Ryman Healthcare had a new lease of life, rising nearly 6 per cent, while a cautious New Zealand sharemarket couldn’t hold on to hard-earned gains.
The cautious S&P/NZX 50 Index traded steadily till a mid-afternoon fall to close at 11,932.92, down 15.8 points or 0.13 per cent after reaching a morning high of 11,998.02.
There were 70 gainers and 61 decliners over the whole market on volume of 29.5 million share transactions worth $110.55 million.
Matt Goodson, managing director of Salt Funds Management, said the market was starting to see more activity as people returned from holiday - and it was held back by Fisher and Paykel Healthcare and Ebos being flat.
“There was a large line of more than one million Ryman shares cleared on the market and the stock bounced after that.”
He said there was an element of cautiousness ahead of the December consumer price index release. “It’s quite an important day as the latest inflation number will dictate the monetary policy path taken by the Reserve Bank.”
The United States markets rebounded overnight on growing optimism that the Federal Reserve will begin slowing the pace of interest rate hikes, with recent economic data showing inflation is moderating.
The Dow Jones Industrial Average gained 0.76 per cent to 33,629.56 points; S&P 500 increased 1.19 per cent to 4019.81; and Nasdaq Composite was up 2.01 per cent to 11,364.41, having risen 8.58 per cent so far this year.
The Australian market continues to hum along, with the S&P/ASX 200 Index increasing 0.45 per cent to 7491.2 points at 6pm NZ time and reaching a 100-day high. The index, rising 6 per cent so far, has had its second-best start to a year in three decades.
At home, Ryman Healthcare – the country’s biggest retirement village operator - rose 33c or 5.72 per cent to $6.10 with 2.67 million shares worth $16.2m changing hands. Ryman has fallen more than 43 per cent over the past 12 months and is well off its peak of $15.80 achieved in early September 2021.
Goodson said investors are still concerned about Ryman’s balance sheet and the level of its debt against the background of a difficult resale and housing market.

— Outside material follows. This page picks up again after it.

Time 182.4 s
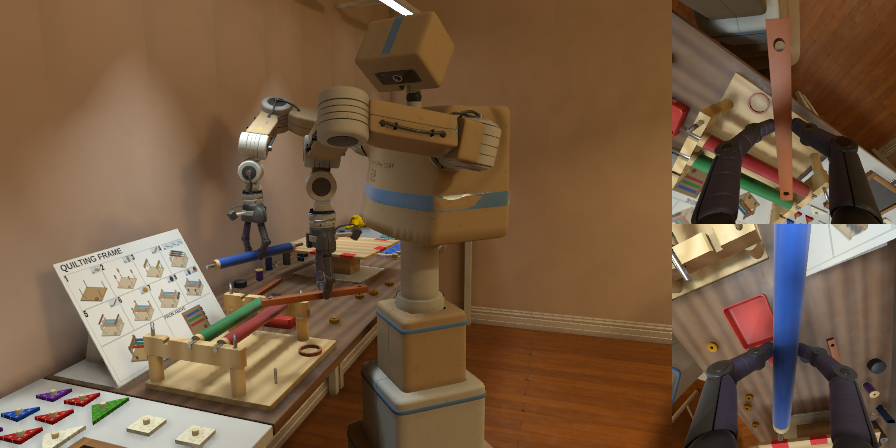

Fellow retirement stocks Summerset Group was up 19c or 1.96 per cent to $9.89, and Arvida gained 2c or 1.79 per cent to $1.14.
Fisher and Paykel Healthcare was down 14c to $25.20 on trade worth $23.1m, and Ebos Group declined 69c to $45.03.
Goodson said investors were weighing up against valuation whether Fisher and Paykel’s positive trading update, with increased sales in China, was repeatable or just a one-off.
“Ebos’ share price has been skittish lately, but it’s becoming more likely that it will be included in the MSCI World Index, to be known on February 10,” he said.
Serko rose a further 15c or 6.67 per cent to $2.40 after its positive trading update; Mainfreight gained $1.35 or 1.91 per cent to $72; Gentrack climbed 17c or 6.3 per cent to $2.87; and Vector was up 9c or 2.09 per cent to $4.40.
Delegat Group added 12c to $10.20; Vulcan Steel gained 10c to $9.95; PGG Wrightson increased 6c to $4.45; Cooks Coffee improved 1.5c or 3.95 per cent to 39.5c; Green Cross Health collected 3c or 2.29 per cent to $1.34; and Property for Industry added 3.5c to $2.30.
Kiwi Property was up 0.005c to 92.5c after telling the market its shopping centres achieved a record $1.7b sales last year, an increase of 26 per cent on pre-Covid 2019. There were 25 million customer visits to Auckland’s Sylvia Park and LynnMall and The Base in Hamilton, spending $200m in December alone.
AFT Pharmaceuticals, increasing 9c or 2.43 per cent to $3.80, has signed an agreement with Slovenia’s Salus Pharmaceuticals to distribute the Maxigesic intravenous pain relief in nine Eastern European countries.
Auckland International Airport was down 4c to $8.41 after telling the market that passenger volumes had reached 75 per cent of pre-Covid levels, with 1.33 million in November and 1.49 million in December.
Recruitment company Accordant Group declined 7c or 3.95 per cent to $1.70 after announcing the purchase of Auckland executive search firm Hobson Leavy, expected to grow annual operating revenue (ebitda) by more than $2m.
Other decliners were a2 Milk giving up 8c to $7.33; Briscoe Group down 8c to $4.60; KMD Brands decreasing 2c or 1.85 per cent to $1.06; NZ Oil & Gas shedding 2c or 4.55 per cent to 42c; Smartpay losing 4.5c or 3.21 per cent to $1.36; and MHM Automation falling 4c or 4.55 per cent to 84c.
TradeWindow, unchanged at 43c, has now received approval to issue certificates of origin to the Australian market under two trade agreements – Regional Comprehensive Economic Partnership, and Asean-Australia-New Zealand.
Auckland Real Estate, unchanged at 93c, plans to delist from the NZX and ASX exchanges by mid-April to save costs and will continue as an unlisted trust.